Preferably, the wave image collected by the binocular camera is restored to real depth information by the PC end of the marine structure swaying measurement system through an average wave surface based on binocular vision and a ship situation measurement algorithm, an average water surface is obtained through fitting, and the swaying of the marine structure is obtained according to the position of the binocular camera relative to the average water surface.
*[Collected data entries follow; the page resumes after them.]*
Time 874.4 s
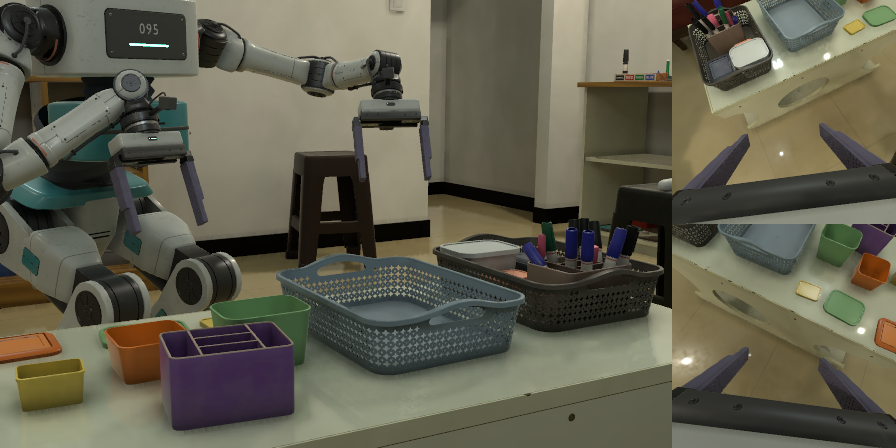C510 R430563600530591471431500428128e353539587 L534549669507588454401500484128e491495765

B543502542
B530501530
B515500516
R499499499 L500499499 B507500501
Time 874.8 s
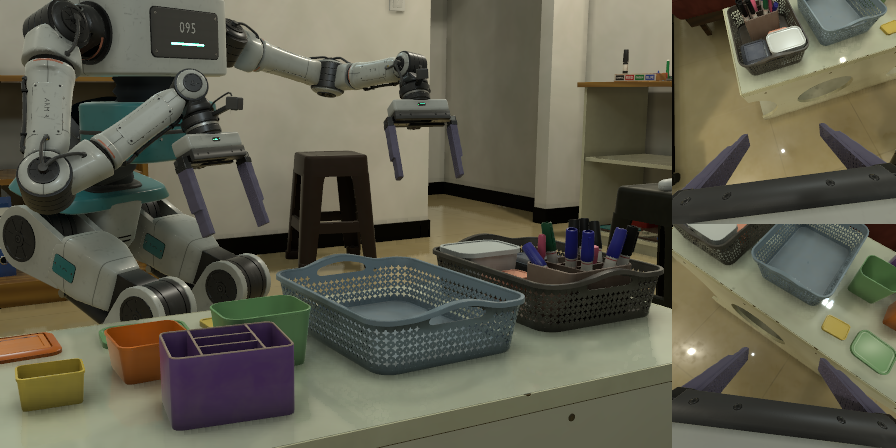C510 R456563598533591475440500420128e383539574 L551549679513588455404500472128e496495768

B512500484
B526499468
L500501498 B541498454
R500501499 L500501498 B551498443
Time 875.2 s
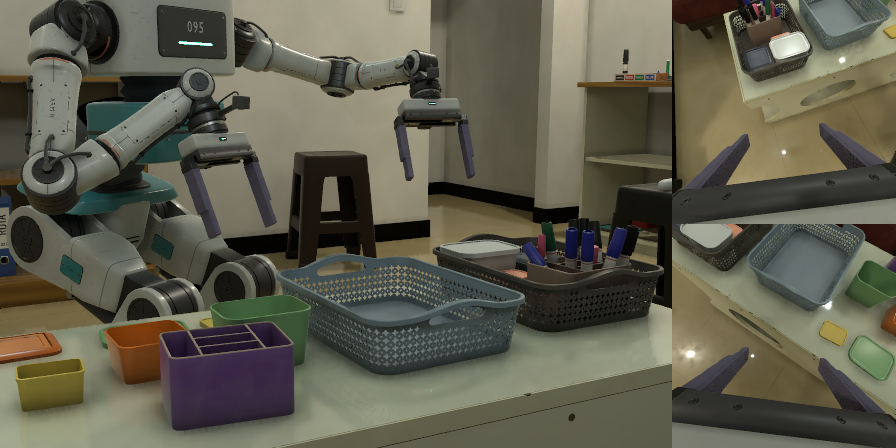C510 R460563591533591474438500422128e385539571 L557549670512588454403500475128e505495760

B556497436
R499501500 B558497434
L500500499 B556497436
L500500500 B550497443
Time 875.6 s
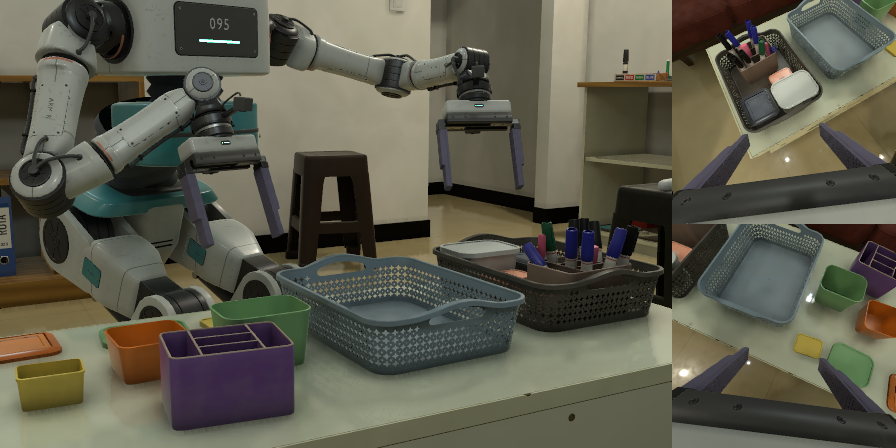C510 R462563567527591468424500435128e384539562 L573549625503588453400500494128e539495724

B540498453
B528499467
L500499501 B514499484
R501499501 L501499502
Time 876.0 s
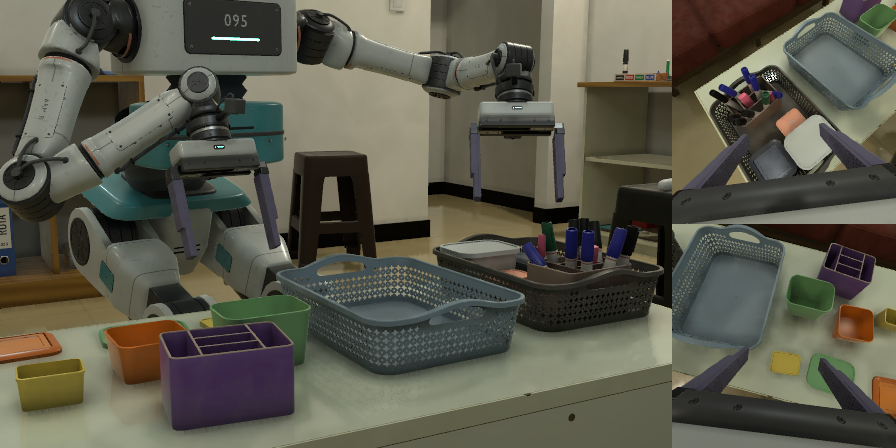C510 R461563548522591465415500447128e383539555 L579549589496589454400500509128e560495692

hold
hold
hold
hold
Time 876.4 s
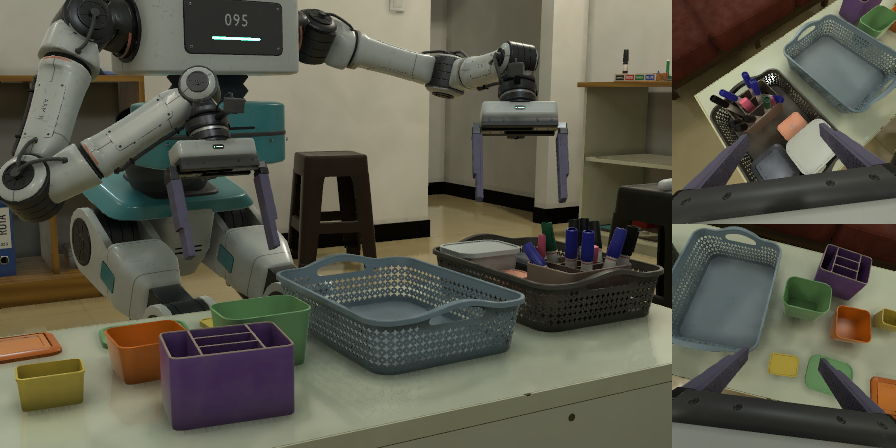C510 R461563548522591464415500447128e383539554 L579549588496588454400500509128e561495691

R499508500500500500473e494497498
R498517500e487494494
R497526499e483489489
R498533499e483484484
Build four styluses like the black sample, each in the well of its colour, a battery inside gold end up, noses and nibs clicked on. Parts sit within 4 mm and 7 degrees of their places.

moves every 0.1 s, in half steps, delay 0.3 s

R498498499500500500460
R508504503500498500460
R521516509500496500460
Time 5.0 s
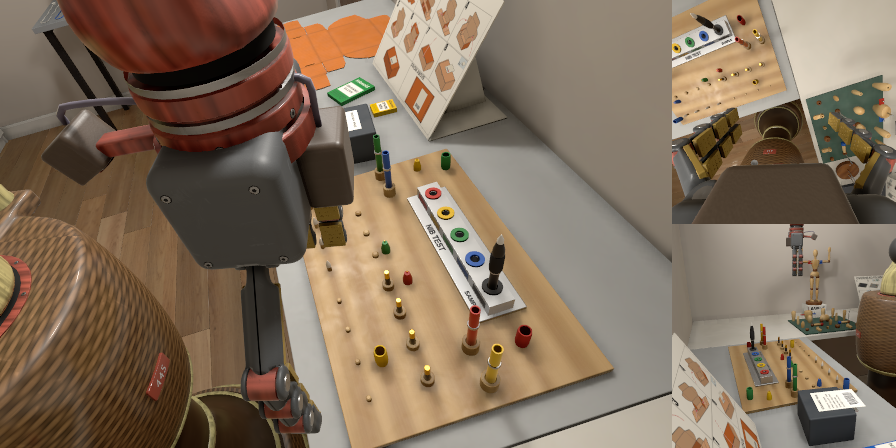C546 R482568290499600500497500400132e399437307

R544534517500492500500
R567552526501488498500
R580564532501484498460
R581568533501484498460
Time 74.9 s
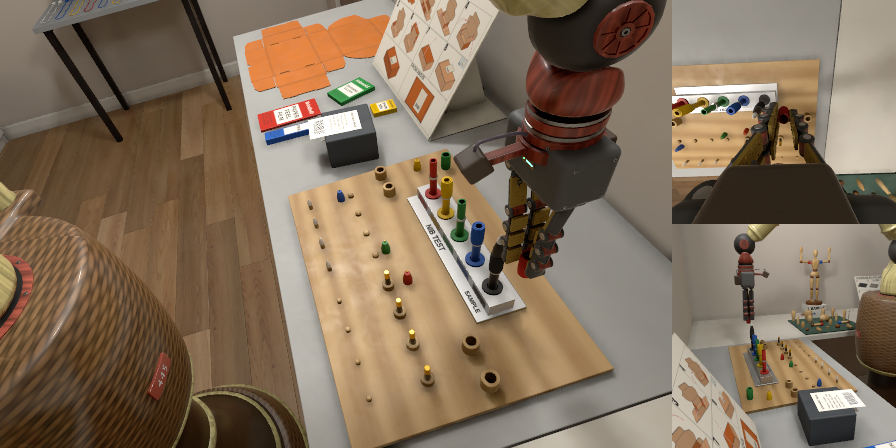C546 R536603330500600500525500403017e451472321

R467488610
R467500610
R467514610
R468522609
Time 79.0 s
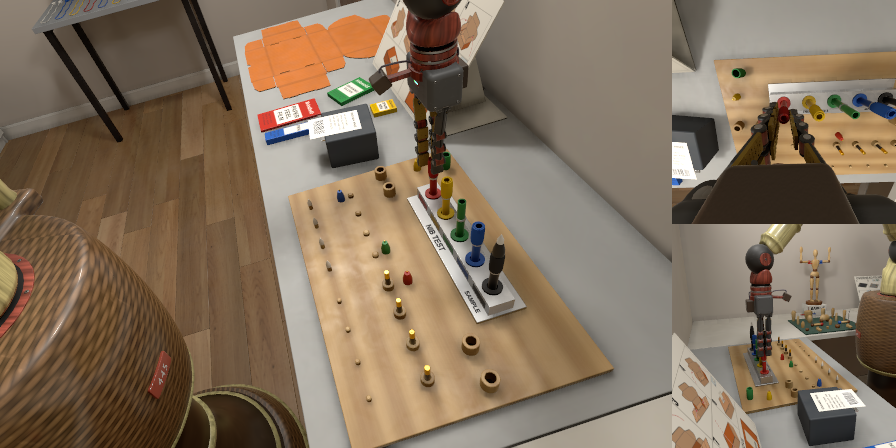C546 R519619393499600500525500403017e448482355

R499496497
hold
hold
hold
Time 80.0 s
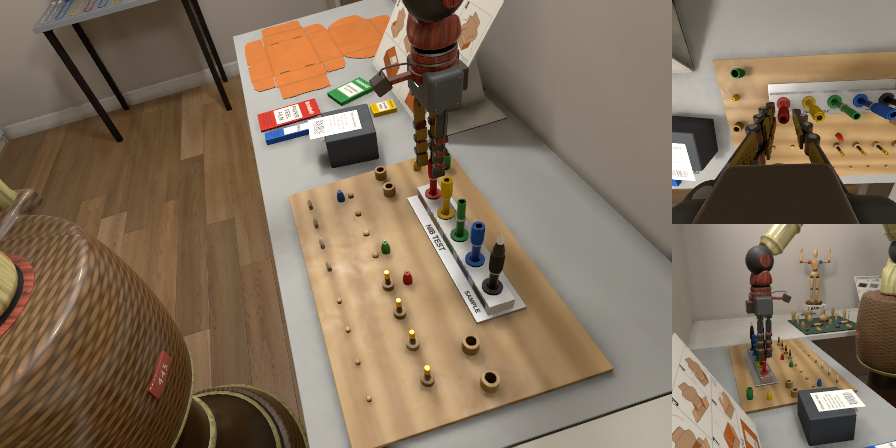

Preferably, in the step S23:
comparing the wave images shot by the two camera unit assemblies of the binocular camera, matching the same pixel blocks in the wave images, finding corresponding feature points, and calculating parallax disparity:
disparity=X R -X T
wherein X R And X T Is the column coordinate of the imaging point of the feature point on the photoreceptors of the two camera unit assemblies.
Preferably, in the step S24:
after the parallax is obtained, the real distance Z between the point P and the optical center of the camera can be obtained by applying the principle of triangulation:
Figure BDA0003642643040000031
wherein f is the focal length of the camera, and B is the center-to-center distance between the two camera unit components.
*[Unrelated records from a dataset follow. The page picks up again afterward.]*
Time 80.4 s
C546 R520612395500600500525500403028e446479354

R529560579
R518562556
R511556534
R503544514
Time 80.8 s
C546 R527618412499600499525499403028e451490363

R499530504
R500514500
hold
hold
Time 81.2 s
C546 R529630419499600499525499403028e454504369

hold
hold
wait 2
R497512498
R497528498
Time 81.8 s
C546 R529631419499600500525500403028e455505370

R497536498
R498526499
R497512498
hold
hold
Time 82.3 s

Preferably, in the step S25:
conversion relationship using camera coordinate system:
Figure BDA0003642643040000032
and obtaining world coordinates (X, Y, Z) of the characteristic points.
Wherein Z c The coordinates of the camera are u and v, the coordinates of the pixel are dx and dy, which are intrinsic parameters of the camera and respectively represent how many millimeters each pixel occupies in the x and y directions, f is the focal length of the camera, R is a rotation matrix, t is a displacement matrix, and X, Y, Z is the coordinate value of the world coordinate.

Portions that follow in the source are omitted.